Больше никогда не спать - Херманс Виллем Фредерик. Страница 48

Открывая дверь большой комнаты, я слышу оживлённый диалог на непонятном мне языке. Очевидно, они забыли выключить телевизор, потому что в комнате никого нет и свет не горит. Я тоже не включаю свет, потому что собираюсь посмотреть телевизор. Но не только свет в комнате выключен, кажется, кто-то отключил изображение. Ориентируясь по звуку, я добираюсь до того угла, где стоит телевизор, приседаю на корточки и начинаю крутить переключатели, пытаясь вызвать изображение. Но картинки не появляется. Кто-то, пробравшийся в комнату вслед за мной, нападает на меня сзади и зажимает мне рот. «Отец!» — кричу я и просыпаюсь от страха.

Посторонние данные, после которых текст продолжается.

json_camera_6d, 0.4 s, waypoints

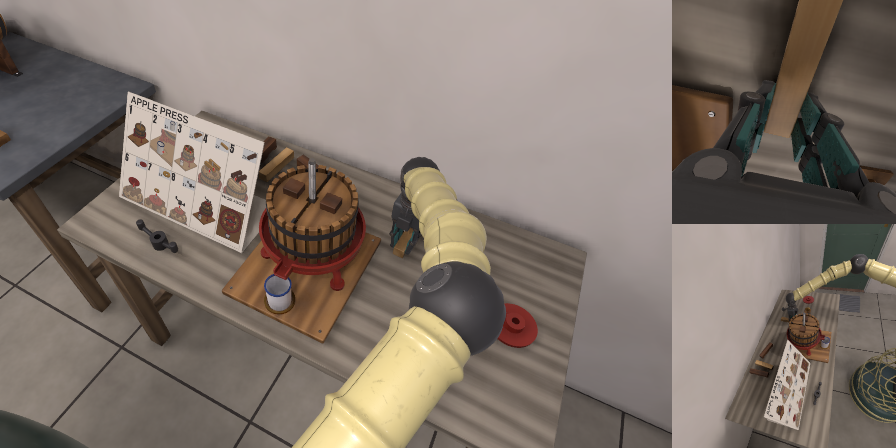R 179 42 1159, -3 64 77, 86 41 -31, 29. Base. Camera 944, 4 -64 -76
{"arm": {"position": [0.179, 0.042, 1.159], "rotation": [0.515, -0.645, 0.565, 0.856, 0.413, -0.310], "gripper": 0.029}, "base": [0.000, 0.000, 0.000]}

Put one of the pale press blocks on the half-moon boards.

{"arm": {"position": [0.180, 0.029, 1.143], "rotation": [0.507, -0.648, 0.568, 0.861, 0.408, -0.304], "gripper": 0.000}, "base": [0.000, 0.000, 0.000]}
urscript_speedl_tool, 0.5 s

Противно просыпаться при полном дневном свете. Как получилось, что я позвал отца, ведь отца у меня нет вот уже восемнадцать лет, отец умер так давно, что я даже не помню, чтобы я его когда-нибудь звал?

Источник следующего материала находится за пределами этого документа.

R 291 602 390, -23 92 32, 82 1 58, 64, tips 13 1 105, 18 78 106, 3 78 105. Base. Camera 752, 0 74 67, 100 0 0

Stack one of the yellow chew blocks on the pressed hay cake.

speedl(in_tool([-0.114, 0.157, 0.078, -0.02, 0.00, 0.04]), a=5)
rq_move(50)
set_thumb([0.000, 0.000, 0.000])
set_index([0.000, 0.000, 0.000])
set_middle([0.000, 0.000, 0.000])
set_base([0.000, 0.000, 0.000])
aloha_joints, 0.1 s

Рот мне зажимает моя собственная рука.

Дождь кончился, но дует сильный ветер, и небо затянуто. Я ещё долго лежу на спине, открыв глаза, глядя вверх. Подумав обо всём, о чём я уже когда-то думал, я встаю, подхожу к озеру, отвязываю сеть и тяну её на берег. Форель. Ещё форель. Вытянув сеть до половины, я чувствую, что она очень тяжёлая. Порыв ветра поднимает кусок сети и забрасывает его в кусты. Вторую половину я вовсе не могу вытащить, вода приходит в бурное движение, как будто вокруг сети она кипит. Ещё одна рыба. Я отхожу назад и тяну изо всех сил. Сеть полна рыбы, в каждой ячейке по рыбе, сеть превратилась в ковёр из блестящих подпрыгивающих рыб, их сотни. Что делать? Освободить их всех невозможно. Для этого я слишком устал. Сначала поесть.

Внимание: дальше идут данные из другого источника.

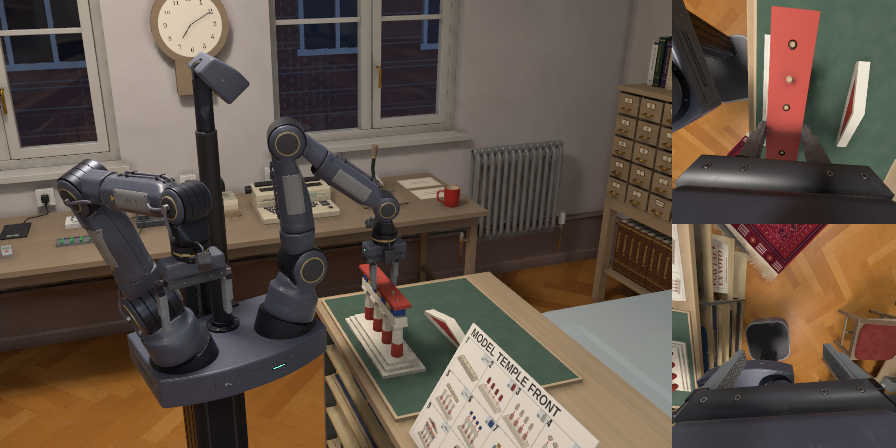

Сколько у меня осталось спичек? Четыре. Все ветки промокли насквозь от долгого дождя. Я аккуратно складываю костёр, проверяя каждую ветку на относительную сухость. Зажигаю первую спичку. Она гаснет на ветру. Вторую и третью тоже гасит ветер. Четвёртой мне всё же удаётся поджечь тоненькую веточку, но пламя почти сразу гаснет. Веточка тлеет. Пытаюсь раздуть огонь. Не получается. Прекращается даже тление. Я наблюдаю это в растерянности, кусая большой палец, потом разрезаю форель на куски, натираю их солью и ем. Почти как малосольная селёдка.

Когда мне кажется, что я достаточно поел, я возвращаюсь к озеру и осторожно пытаюсь высвободить сеть из кустов. Но каждый раз, когда мне с большим трудом удаётся распутать несколько ячеек, ветер снова сводит на нет все мои усилия. Рыбы застыли неподвижно, но иногда то одна, то другая из них внезапно дёргается. В ярости я пытаюсь вытянуть сеть силой. Она местами рвётся, но так и не отделяется от кустов. Приходится оставить всё, как есть. Как будто прилив увешал кусты искрящимся серебром. Как будто гигантский паук сплёл здесь свою паутину.

41

На каждом холме я останавливаюсь и смотрю на карту. Опять идёт дождь, видимость очень плохая. И всё же я знаю, что я уже недалеко от Равнастуа. Сейчас день или вечер, в любом случае, вторая половина суток.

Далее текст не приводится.